This whole Affirmative Action thing is without defense. Look, folks, real Africans who have moved here in the last 50 years are an impressive part of our population. Are we going to Affirmative Action them? Oh, and Lord help us if some band of Durbins actually gets a “reparations for slavery” package going.

My son-in-law, who is very successful by dint of effort and is, incidentally, black, proposes a 50 years “sunset law” on all gripes. That is to say, if you want to whine and cry about the way it was in 1955, you better hurry up, because on January 1, 2006, the sunsets on that period and you have to get back on your feet and move on.
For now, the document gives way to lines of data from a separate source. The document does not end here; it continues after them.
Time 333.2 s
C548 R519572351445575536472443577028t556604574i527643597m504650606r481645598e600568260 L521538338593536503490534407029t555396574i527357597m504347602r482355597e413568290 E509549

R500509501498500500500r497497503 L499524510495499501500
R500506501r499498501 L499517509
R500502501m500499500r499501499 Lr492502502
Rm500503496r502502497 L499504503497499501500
James M. Barber 07.23.05 at 7:02 pm

LaShawn and Renee,
How many of our parents and grandparents worked extremely hard to get an education. My father had to feed a coal furnace to work his way through college. Are students, K through college, less inclined to work hard today versus fifty or seventy years ago. Thomas Sowell recently became 75 years of age and seems to be writing more about race and society than he ever did forty years ago. If you are under forty, you have it hard to see what life was 50 years ago and more.
James M. Barber

jan brauner 07.23.05 at 7:07 pm

Renee;

I hadn’t even thought about it, but you’re so right. Liberals would cringe at our kids being asked to pick up trash and sweep. Unless, of course, they were paid union wages…..Also, I love your smile face.

Independent,
Teaching under those circumstances must be really really tough sometimes. Thank God for people like you who care.

Renee 07.23.05 at 7:09 pm

James,
I have a young cousin in PA (17) who dropped out of school. The school district is actually very good (one of the better in the state in the burbs of outisde of Philly). Last time I talked with him (there were a few of us who tried) about going back to school and the negatives to not going back, he infomred us he was going to get a job, so we aske where… after he hmmm’d and huh’d about it, someone suggested he start at McDonald’s… here is the brilliant response we got… “it doesn’t pay enough, I can’t work there” (this coming from a highschool dropout)…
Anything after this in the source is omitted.